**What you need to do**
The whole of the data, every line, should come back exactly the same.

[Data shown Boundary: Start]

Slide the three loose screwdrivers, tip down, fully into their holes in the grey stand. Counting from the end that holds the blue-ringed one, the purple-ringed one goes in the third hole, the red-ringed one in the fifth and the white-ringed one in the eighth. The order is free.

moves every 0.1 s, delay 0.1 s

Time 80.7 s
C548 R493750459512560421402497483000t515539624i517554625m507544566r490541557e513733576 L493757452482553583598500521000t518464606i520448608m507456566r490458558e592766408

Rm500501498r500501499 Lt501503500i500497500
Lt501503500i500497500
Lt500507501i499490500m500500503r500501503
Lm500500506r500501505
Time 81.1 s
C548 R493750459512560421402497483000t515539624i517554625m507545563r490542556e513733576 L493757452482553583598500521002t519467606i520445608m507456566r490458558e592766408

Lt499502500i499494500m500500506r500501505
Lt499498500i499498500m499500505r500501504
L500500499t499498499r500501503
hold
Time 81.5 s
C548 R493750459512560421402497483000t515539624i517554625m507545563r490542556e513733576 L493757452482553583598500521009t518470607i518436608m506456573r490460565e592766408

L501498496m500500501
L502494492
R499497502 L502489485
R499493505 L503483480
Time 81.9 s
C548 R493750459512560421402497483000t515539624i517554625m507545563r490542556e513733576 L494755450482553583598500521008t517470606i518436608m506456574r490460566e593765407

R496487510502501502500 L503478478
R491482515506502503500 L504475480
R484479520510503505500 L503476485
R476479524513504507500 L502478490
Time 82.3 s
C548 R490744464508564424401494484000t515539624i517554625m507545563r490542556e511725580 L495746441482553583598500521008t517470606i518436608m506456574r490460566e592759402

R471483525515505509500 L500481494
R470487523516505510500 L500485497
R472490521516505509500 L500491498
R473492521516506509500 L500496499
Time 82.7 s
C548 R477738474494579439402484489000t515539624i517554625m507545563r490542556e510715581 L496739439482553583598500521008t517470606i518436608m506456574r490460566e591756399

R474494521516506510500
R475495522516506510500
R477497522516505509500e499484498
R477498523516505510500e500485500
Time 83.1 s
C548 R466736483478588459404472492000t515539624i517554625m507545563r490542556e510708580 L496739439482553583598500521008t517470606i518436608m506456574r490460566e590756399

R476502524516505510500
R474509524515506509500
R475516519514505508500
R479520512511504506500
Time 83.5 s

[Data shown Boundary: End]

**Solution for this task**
Slide the three loose screwdrivers, tip down, fully into their holes in the grey stand. Counting from the end that holds the blue-ringed one, the purple-ringed one goes in the third hole, the red-ringed one in the fifth and the white-ringed one in the eighth. The order is free.

moves every 0.1 s, delay 0.1 s

Time 80.7 s
C548 R493750459512560421402497483000t515539624i517554625m507544566r490541557e513733576 L493757452482553583598500521000t518464606i520448608m507456566r490458558e592766408

Rm500501498r500501499 Lt501503500i500497500
Lt501503500i500497500
Lt500507501i499490500m500500503r500501503
Lm500500506r500501505
Time 81.1 s
C548 R493750459512560421402497483000t515539624i517554625m507545563r490542556e513733576 L493757452482553583598500521002t519467606i520445608m507456566r490458558e592766408

Lt499502500i499494500m500500506r500501505
Lt499498500i499498500m499500505r500501504
L500500499t499498499r500501503
hold
Time 81.5 s
C548 R493750459512560421402497483000t515539624i517554625m507545563r490542556e513733576 L493757452482553583598500521009t518470607i518436608m506456573r490460565e592766408

L501498496m500500501
L502494492
R499497502 L502489485
R499493505 L503483480
Time 81.9 s
C548 R493750459512560421402497483000t515539624i517554625m507545563r490542556e513733576 L494755450482553583598500521008t517470606i518436608m506456574r490460566e593765407

R496487510502501502500 L503478478
R491482515506502503500 L504475480
R484479520510503505500 L503476485
R476479524513504507500 L502478490
Time 82.3 s
C548 R490744464508564424401494484000t515539624i517554625m507545563r490542556e511725580 L495746441482553583598500521008t517470606i518436608m506456574r490460566e592759402

R471483525515505509500 L500481494
R470487523516505510500 L500485497
R472490521516505509500 L500491498
R473492521516506509500 L500496499
Time 82.7 s
C548 R477738474494579439402484489000t515539624i517554625m507545563r490542556e510715581 L496739439482553583598500521008t517470606i518436608m506456574r490460566e591756399

R474494521516506510500
R475495522516506510500
R477497522516505509500e499484498
R477498523516505510500e500485500
Time 83.1 s
C548 R466736483478588459404472492000t515539624i517554625m507545563r490542556e510708580 L496739439482553583598500521008t517470606i518436608m506456574r490460566e590756399

R476502524516505510500
R474509524515506509500
R475516519514505508500
R479520512511504506500
Time 83.5 s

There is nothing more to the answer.